Tested with Float32 and Float64 but in theory works with any numeric type defining a MAX constant, plus EPSILON and MIN_POSITIVE for the defaults (this requirement can be easily satisfied or removed). For instance, BigFloat can be coerced by defining a few arbitrary constants. But it would be more sensible to have an overload for those cases.
Sometimes it will complain if the type cannot be inferred.
The =~ operator is unaffected by with_tolerance.
Beware with_tolerance by the way, it behaves funny. Say you do with_tolerance with Float32 values, which nearly_equal is going to be called for comparing Float64 values?
Not really well tested but passes basic sanity checks.
Not really well profiled but seems comparable with a regular float == in all its shapes.
This is quite “quick and dirty”, and I’m new to Crystal, I bet there are better ways to do it (with macros probably) but I wanted to make it short. It may be a starting point but if it has to be a library, or end up in the standard library, it should be more solid and handle, for instance, approximately comparing a float to an exact value (a BigRational for instance).
If it is interesting, I can upload the whole repo with some tests, but it needs review before being used.
struct ::Float
# what are sensible defaults for `Float32` and `Float64`?
# what are sensible defaults for `BigFloat` and `BigRational`?
macro default_rtol
{% if @type.has_constant?(:EPSILON) %}
{{ @type.id }}::EPSILON * 16 #? pulled from thin air
{% else %}
{{ @type.id }}.new(0)
{% end %}
end
macro default_atol
{% if @type.has_constant?(:MIN_POSITIVE) %}
{{ @type.id }}::MIN_POSITIVE #? this makes all denormals zeroish, but is it wise?
{% else %}
{{ @type.id }}.new(0)
{% end %}
end
@[AlwaysInline] #?
def nearly_equals?(other, rtol = default_rtol, atol = default_atol)
return true if self == other
diff = (self-other).abs
norm = (self+other).abs
{% if @type.has_constant?(:MAX) %}
norm = Math.min(norm, {{ @type.constant(:MAX) }})
{% end %}
diff < Math.max(atol, rtol * norm)
end
@[AlwaysInline] #?
def =~ (other)
self.nearly_equals?(other)
end
@[AlwaysInline] #?
def =~ (range : Range)
self.in? range
end
end
and forget with_tolerance, it’s more trouble than good.
The top-level function form can of course be defined in terms of the method if desired.
This works with all floats regardless what constants they define, just adapt the two macros if necessary.
By the way, a =~ b == b =~ a (not as obvious as it would seem).
Take a look at this Julia forum discussion for some math, interesting considerations, and arguments in favor and against having such a function (keeping in mind it’s quite a different language with a different target, and their isapprox formula is a bit different too).

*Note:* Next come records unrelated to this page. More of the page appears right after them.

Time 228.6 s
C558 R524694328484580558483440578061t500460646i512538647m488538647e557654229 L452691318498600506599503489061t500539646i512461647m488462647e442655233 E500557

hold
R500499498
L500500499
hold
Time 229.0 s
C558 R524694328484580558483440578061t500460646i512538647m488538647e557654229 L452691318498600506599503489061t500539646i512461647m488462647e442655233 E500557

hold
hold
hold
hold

Especially relevant, the problem of normalization and the case of comparing to zero.
It seems to me that the best reason for having the function (not necessarily in standard library) is that most people would do it wrong and/or… pick default tolerances out of thin air like I just did.
I hereby admit my understanding of the problem is not up to task.